Avelumab + axitinib vs sunitinib as first-line treatment for patients with advanced renal cell carcinoma: final analysis of the phase 3 JAVELIN Renal 101 trial
Mené sur 886 patients atteints d'un carcinome à cellules rénales de stade avancé (durée de suivi : au moins 68 mois), cet essai randomisé de phase III évalue l'efficacité, du point de vue de la survie globale et de la survie sans progression, d'un traitement de première ligne combinant avélumab et axitinib
Résumé en anglais
Background: In the phase 3 JAVELIN Renal 101 trial (NCT02684006), first-line treatment with avelumab + axitinib resulted in significantly longer progression-free survival (PFS) and a higher objective response rate (ORR) vs sunitinib in patients with advanced renal cell carcinoma (aRCC). We report the final analysis, including the primary analysis of overall survival (OS).
Patients and methods: Patients with untreated aRCC (any prognostic risk score) were enrolled. Primary endpoints were OS and PFS in the programmed death ligand 1–positive (PD-L1+) population. ORR, duration of response (DOR), safety, and patient-reported outcomes (PROs) were also assessed.
Results: Minimum follow-up was 68 months in all patients. Median OS (95% CI) with avelumab + axitinib vs sunitinib, respectively, was 43.2 (36.5-51.7) vs 36.2 (29.8-44.2) months in the PD-L1+ population (hazard ratio [HR], 0.86 [95% CI, 0.701-1.057]; P=0.0755) and 44.8 (39.7-51.1) vs 38.9 (31.4-45.2) months in the overall population (HR, 0.88 [95% CI, 0.749-1.039]; P=0.0669). Investigator-assessed PFS remained prolonged with avelumab + axitinib vs sunitinib (5-year event-free rate [95% CI] in the overall population, 12.0% [8.9%-15.6%] vs 4.4% [2.5%-7.3%]). ORR (95% CI) in the overall population was 59.7% (55.0%-64.3%) with avelumab + axitinib vs 32.0% (27.7%-36.5%) with sunitinib; DOR (95% CI) was ≥5 years in 16.4% (12.0%-21.4%) vs 9.2% (4.6%-15.7%), respectively. Rates of grade ≥3 treatment-related adverse events were 66.8% vs 61.5%, respectively. PROs were similar between arms.

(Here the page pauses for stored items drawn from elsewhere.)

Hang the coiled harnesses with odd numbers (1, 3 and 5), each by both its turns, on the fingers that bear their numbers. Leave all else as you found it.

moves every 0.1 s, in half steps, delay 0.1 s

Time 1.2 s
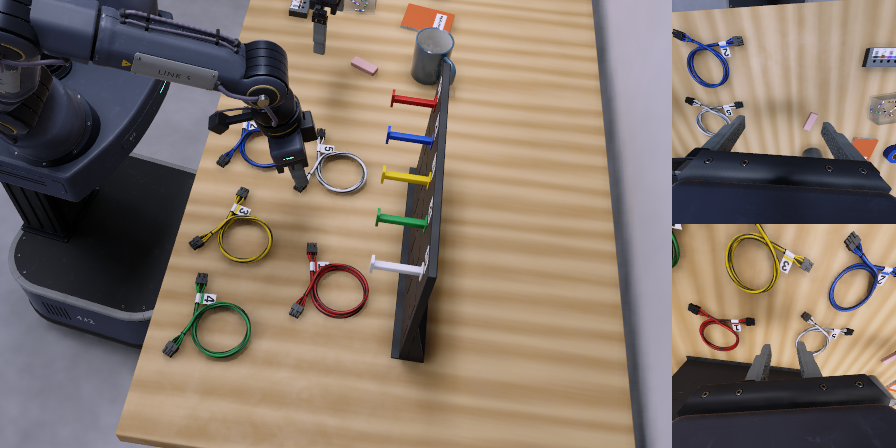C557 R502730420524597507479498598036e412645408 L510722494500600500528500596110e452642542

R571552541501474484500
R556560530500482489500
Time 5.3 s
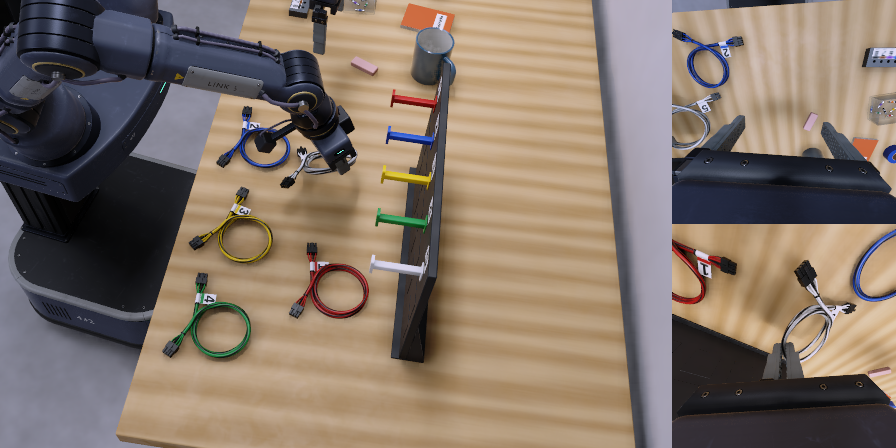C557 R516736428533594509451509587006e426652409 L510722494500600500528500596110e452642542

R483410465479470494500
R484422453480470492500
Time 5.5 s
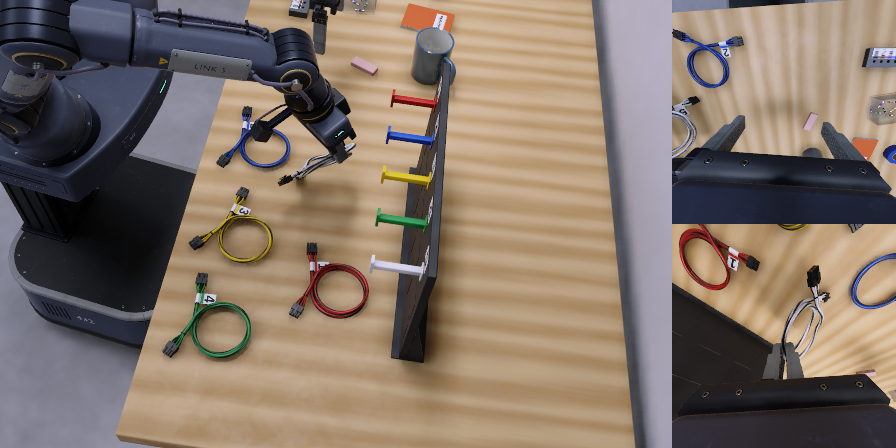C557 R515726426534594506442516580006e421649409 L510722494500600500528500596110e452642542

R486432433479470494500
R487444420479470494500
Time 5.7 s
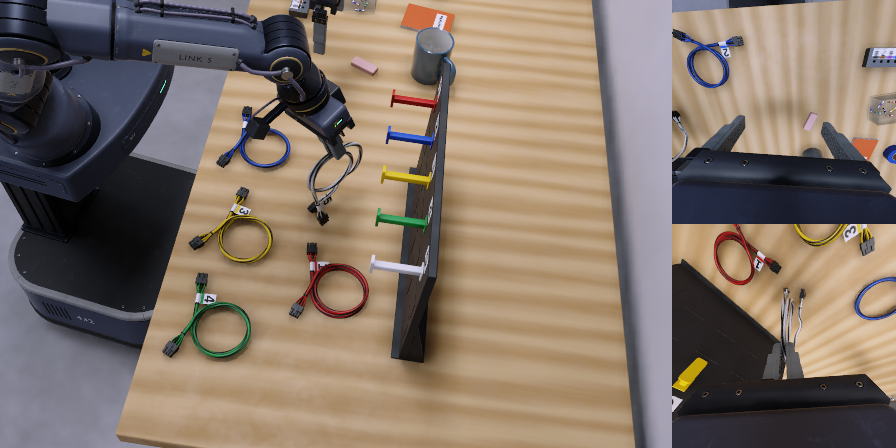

Conclusions: JAVELIN Renal 101 provides the longest follow-up to date for immune checkpoint inhibitor + tyrosine kinase inhibitor combination treatment from a phase 3 trial in aRCC. OS analyses favored avelumab + axitinib vs sunitinib but did not reach statistical significance; subsequent treatment may have impacted results. Avelumab + axitinib provided long-term efficacy benefits vs sunitinib, including prolonged PFS, a nearly doubled ORR, and more durable responses, with a manageable long-term safety profile.